SELECT '/tmp/pgintro.pdf'::pdf::text @@ to_tsquery('postgres');
?column?
----------
t
(1 row)
SELECT '/tmp/pgintro.pdf'::pdf::text @@ to_tsquery('oracle');
?column?
----------
f
(1 row)
Document similarity with pg_trgm
You can use pg_trgm to get the similarity between two documents:
CREATE EXTENSION pg_trgm;
SELECT similarity('/tmp/pgintro.pdf'::pdf::text, '/tmp/sample.pdf'::pdf::text);
Metadata
The following functions are available:
-
pdf_title(pdf) → text
-
pdf_author(pdf) → text
-
pdf_num_pages(pdf) → integer
Total number of pages in the document
-
pdf_page(pdf, integer) → text
Get the i-th page as text
-
pdf_creator(pdf) → text
-
pdf_keywords(pdf) → text
-
pdf_metadata(pdf) → text
-
pdf_version(pdf) → text
-
pdf_subject(pdf) → text
-
pdf_creation(pdf) → timestamp
-
pdf_modification(pdf) → timestamp
SELECT pdf_title('/tmp/pgintro.pdf');
pdf_title
-------------------------
PostgreSQL Introduction
(1 row)
SELECT pdf_author('/tmp/pgintro.pdf');
pdf_author
------------
周正中
(1 row)
Getting a subset of pages
SELECT pdf_num_pages('/tmp/pgintro.pdf');
pdf_num_pages
---------------
24
(1 row)
SELECT pdf_page('/tmp/pgintro.pdf', 1);
pdf_page
------------------------------
Catalog +
PostgreSQL Origin +
Layout +
Features +
Enterprise Class Attribute+
Case
(1 row)
SELECT pdf_subject('/tmp/pgintro.pdf');
pdf_subject
-------------
(1 row)
SELECT pdf_creation('/tmp/pgintro.pdf');
pdf_creation
--------------------------
Wed Jul 20 11:13:37 2011
(1 row)
SELECT pdf_modification('/tmp/pgintro.pdf');
pdf_modification
--------------------------
Wed Jul 20 11:13:37 2011
(1 row)
SELECT pdf_creator('/tmp/pgintro.pdf');
pdf_creator
------------------------------------
Microsoft® Office PowerPoint® 2007
(1 row)
SELECT pdf_metadata('/tmp/pgintro.pdf');
pdf_metadata
--------------
(1 row)
SELECT pdf_version('/tmp/pgintro.pdf');
pdf_version
-------------
PDF-1.5
(1 row)
Installation
Install poppler dependencies
Linux
sudo apt install -y libpoppler-glib-dev pkg-config
Homebrew/MacOS
brew install poppler pkgconf
cd /tmp
git clone https://github.com/Florents-Tselai/pgpdf.git
cd pgpdf
make
make install # may need sudo
After the installation, in a session:
CREATE EXTENSION pgpdf;
Docker
Get the Docker image with:
docker pull florents/pgpdf:pg17
This adds pgpdf to the Postgres image (replace 17
with your Postgres server version, and run it the same way).
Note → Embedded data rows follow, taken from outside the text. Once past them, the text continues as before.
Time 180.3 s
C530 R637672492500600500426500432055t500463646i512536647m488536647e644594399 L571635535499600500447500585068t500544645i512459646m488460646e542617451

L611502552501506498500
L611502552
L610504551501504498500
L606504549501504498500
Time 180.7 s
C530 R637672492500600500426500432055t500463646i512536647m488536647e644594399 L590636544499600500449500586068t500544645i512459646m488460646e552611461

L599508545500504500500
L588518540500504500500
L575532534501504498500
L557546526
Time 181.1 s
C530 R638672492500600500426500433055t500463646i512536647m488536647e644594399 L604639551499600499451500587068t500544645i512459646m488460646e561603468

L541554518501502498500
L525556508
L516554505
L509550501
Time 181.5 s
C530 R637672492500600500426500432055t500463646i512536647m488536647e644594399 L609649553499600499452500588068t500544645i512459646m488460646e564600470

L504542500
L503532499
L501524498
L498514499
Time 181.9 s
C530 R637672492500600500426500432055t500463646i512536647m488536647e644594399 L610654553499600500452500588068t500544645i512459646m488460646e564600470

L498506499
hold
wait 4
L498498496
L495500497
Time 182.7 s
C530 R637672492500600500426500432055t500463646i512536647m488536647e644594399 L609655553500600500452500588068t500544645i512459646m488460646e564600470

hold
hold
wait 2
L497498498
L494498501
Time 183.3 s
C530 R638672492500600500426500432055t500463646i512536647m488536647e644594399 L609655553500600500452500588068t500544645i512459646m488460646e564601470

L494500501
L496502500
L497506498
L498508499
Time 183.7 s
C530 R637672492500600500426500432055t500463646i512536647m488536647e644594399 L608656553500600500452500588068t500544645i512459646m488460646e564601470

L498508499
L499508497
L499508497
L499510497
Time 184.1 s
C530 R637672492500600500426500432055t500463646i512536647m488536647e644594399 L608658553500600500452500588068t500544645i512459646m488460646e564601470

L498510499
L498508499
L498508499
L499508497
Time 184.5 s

Run the image in a container.
docker run --name pgpdf -p 5432:5432 -e POSTGRES_PASSWORD=pass florents/pgpdf:pg17
Through another terminal, connect to the running server (container).
PGPASSWORD=pass psql -h localhost -p 5432 -U postgres
[!WARNING] Reading arbitrary binary data (PDF) into your database can pose security risks. Only use this for files you trust.